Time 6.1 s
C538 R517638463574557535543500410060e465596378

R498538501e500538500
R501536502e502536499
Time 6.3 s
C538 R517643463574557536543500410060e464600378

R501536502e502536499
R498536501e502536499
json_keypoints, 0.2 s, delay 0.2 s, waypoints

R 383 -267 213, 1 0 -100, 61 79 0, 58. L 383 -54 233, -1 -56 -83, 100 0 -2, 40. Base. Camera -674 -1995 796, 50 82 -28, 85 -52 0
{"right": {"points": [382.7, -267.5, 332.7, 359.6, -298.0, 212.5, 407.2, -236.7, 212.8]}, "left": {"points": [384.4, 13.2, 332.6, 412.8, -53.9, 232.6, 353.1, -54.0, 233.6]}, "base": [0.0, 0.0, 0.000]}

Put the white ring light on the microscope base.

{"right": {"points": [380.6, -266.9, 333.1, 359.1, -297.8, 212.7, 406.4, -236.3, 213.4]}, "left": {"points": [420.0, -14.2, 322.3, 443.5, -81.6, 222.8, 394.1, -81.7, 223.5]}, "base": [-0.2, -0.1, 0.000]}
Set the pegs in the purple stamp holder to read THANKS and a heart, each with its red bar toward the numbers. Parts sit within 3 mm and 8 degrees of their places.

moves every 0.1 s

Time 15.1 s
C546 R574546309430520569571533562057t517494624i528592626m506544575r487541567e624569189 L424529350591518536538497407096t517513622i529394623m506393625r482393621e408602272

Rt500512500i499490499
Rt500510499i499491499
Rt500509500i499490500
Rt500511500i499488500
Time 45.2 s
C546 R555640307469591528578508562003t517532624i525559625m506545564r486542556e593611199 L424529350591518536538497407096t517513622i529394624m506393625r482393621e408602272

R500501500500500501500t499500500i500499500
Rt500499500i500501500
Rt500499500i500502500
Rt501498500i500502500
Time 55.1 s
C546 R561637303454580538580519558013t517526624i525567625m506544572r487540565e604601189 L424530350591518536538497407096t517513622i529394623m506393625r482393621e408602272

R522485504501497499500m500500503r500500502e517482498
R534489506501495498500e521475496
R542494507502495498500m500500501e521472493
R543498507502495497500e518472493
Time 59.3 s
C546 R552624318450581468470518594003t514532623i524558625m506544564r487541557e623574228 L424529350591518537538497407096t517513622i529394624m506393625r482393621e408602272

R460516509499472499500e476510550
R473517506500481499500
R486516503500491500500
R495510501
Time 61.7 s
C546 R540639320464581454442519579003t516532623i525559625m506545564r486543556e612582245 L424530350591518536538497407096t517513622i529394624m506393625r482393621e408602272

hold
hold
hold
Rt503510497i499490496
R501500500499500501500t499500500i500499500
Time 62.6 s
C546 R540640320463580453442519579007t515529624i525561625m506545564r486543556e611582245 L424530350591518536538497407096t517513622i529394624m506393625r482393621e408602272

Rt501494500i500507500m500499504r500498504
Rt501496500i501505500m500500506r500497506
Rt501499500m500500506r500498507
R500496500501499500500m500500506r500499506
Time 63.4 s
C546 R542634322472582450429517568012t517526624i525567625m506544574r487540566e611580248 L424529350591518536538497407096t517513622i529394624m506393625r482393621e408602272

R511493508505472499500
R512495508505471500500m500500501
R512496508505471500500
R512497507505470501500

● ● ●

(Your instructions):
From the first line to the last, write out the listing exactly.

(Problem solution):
Time 6.1 s
C538 R517638463574557535543500410060e465596378

R498538501e500538500
R501536502e502536499
Time 6.3 s
C538 R517643463574557536543500410060e464600378

R501536502e502536499
R498536501e502536499
json_keypoints, 0.2 s, delay 0.2 s, waypoints

R 383 -267 213, 1 0 -100, 61 79 0, 58. L 383 -54 233, -1 -56 -83, 100 0 -2, 40. Base. Camera -674 -1995 796, 50 82 -28, 85 -52 0
{"right": {"points": [382.7, -267.5, 332.7, 359.6, -298.0, 212.5, 407.2, -236.7, 212.8]}, "left": {"points": [384.4, 13.2, 332.6, 412.8, -53.9, 232.6, 353.1, -54.0, 233.6]}, "base": [0.0, 0.0, 0.000]}

Put the white ring light on the microscope base.

{"right": {"points": [380.6, -266.9, 333.1, 359.1, -297.8, 212.7, 406.4, -236.3, 213.4]}, "left": {"points": [420.0, -14.2, 322.3, 443.5, -81.6, 222.8, 394.1, -81.7, 223.5]}, "base": [-0.2, -0.1, 0.000]}
Set the pegs in the purple stamp holder to read THANKS and a heart, each with its red bar toward the numbers. Parts sit within 3 mm and 8 degrees of their places.

moves every 0.1 s

Time 15.1 s
C546 R574546309430520569571533562057t517494624i528592626m506544575r487541567e624569189 L424529350591518536538497407096t517513622i529394623m506393625r482393621e408602272

Rt500512500i499490499
Rt500510499i499491499
Rt500509500i499490500
Rt500511500i499488500
Time 45.2 s
C546 R555640307469591528578508562003t517532624i525559625m506545564r486542556e593611199 L424529350591518536538497407096t517513622i529394624m506393625r482393621e408602272

R500501500500500501500t499500500i500499500
Rt500499500i500501500
Rt500499500i500502500
Rt501498500i500502500
Time 55.1 s
C546 R561637303454580538580519558013t517526624i525567625m506544572r487540565e604601189 L424530350591518536538497407096t517513622i529394623m506393625r482393621e408602272

R522485504501497499500m500500503r500500502e517482498
R534489506501495498500e521475496
R542494507502495498500m500500501e521472493
R543498507502495497500e518472493
Time 59.3 s
C546 R552624318450581468470518594003t514532623i524558625m506544564r487541557e623574228 L424529350591518537538497407096t517513622i529394624m506393625r482393621e408602272

R460516509499472499500e476510550
R473517506500481499500
R486516503500491500500
R495510501
Time 61.7 s
C546 R540639320464581454442519579003t516532623i525559625m506545564r486543556e612582245 L424530350591518536538497407096t517513622i529394624m506393625r482393621e408602272

hold
hold
hold
Rt503510497i499490496
R501500500499500501500t499500500i500499500
Time 62.6 s
C546 R540640320463580453442519579007t515529624i525561625m506545564r486543556e611582245 L424530350591518536538497407096t517513622i529394624m506393625r482393621e408602272

Rt501494500i500507500m500499504r500498504
Rt501496500i501505500m500500506r500497506
Rt501499500m500500506r500498507
R500496500501499500500m500500506r500499506
Time 63.4 s
C546 R542634322472582450429517568012t517526624i525567625m506544574r487540566e611580248 L424529350591518536538497407096t517513622i529394624m506393625r482393621e408602272

R511493508505472499500
R512495508505471500500m500500501
R512496508505471500500
R512497507505470501500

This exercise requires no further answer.